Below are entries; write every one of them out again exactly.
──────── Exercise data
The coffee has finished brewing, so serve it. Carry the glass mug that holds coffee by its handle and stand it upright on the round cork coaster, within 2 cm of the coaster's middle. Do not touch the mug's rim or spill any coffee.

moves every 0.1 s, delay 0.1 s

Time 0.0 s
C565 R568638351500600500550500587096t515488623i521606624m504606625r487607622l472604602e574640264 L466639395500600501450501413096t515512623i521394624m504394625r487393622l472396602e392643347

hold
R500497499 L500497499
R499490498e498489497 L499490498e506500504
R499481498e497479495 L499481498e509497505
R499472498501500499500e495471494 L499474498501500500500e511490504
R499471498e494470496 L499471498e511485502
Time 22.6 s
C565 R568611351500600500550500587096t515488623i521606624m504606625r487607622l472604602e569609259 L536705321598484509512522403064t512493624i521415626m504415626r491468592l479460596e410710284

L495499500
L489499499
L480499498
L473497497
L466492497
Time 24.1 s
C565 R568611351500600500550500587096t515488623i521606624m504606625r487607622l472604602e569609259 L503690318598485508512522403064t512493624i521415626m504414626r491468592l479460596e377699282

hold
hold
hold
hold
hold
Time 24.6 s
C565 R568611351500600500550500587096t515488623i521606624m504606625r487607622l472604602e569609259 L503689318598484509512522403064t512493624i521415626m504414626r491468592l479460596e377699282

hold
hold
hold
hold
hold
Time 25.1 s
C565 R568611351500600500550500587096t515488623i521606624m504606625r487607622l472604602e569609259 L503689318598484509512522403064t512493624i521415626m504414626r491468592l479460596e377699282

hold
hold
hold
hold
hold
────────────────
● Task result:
The coffee has finished brewing, so serve it. Carry the glass mug that holds coffee by its handle and stand it upright on the round cork coaster, within 2 cm of the coaster's middle. Do not touch the mug's rim or spill any coffee.

moves every 0.1 s, delay 0.1 s

Time 0.0 s
C565 R568638351500600500550500587096t515488623i521606624m504606625r487607622l472604602e574640264 L466639395500600501450501413096t515512623i521394624m504394625r487393622l472396602e392643347

hold
R500497499 L500497499
R499490498e498489497 L499490498e506500504
R499481498e497479495 L499481498e509497505
R499472498501500499500e495471494 L499474498501500500500e511490504
R499471498e494470496 L499471498e511485502
Time 22.6 s
C565 R568611351500600500550500587096t515488623i521606624m504606625r487607622l472604602e569609259 L536705321598484509512522403064t512493624i521415626m504415626r491468592l479460596e410710284

L495499500
L489499499
L480499498
L473497497
L466492497
Time 24.1 s
C565 R568611351500600500550500587096t515488623i521606624m504606625r487607622l472604602e569609259 L503690318598485508512522403064t512493624i521415626m504414626r491468592l479460596e377699282

hold
hold
hold
hold
hold
Time 24.6 s
C565 R568611351500600500550500587096t515488623i521606624m504606625r487607622l472604602e569609259 L503689318598484509512522403064t512493624i521415626m504414626r491468592l479460596e377699282

hold
hold
hold
hold
hold
Time 25.1 s
C565 R568611351500600500550500587096t515488623i521606624m504606625r487607622l472604602e569609259 L503689318598484509512522403064t512493624i521415626m504414626r491468592l479460596e377699282

hold
hold
hold
hold
hold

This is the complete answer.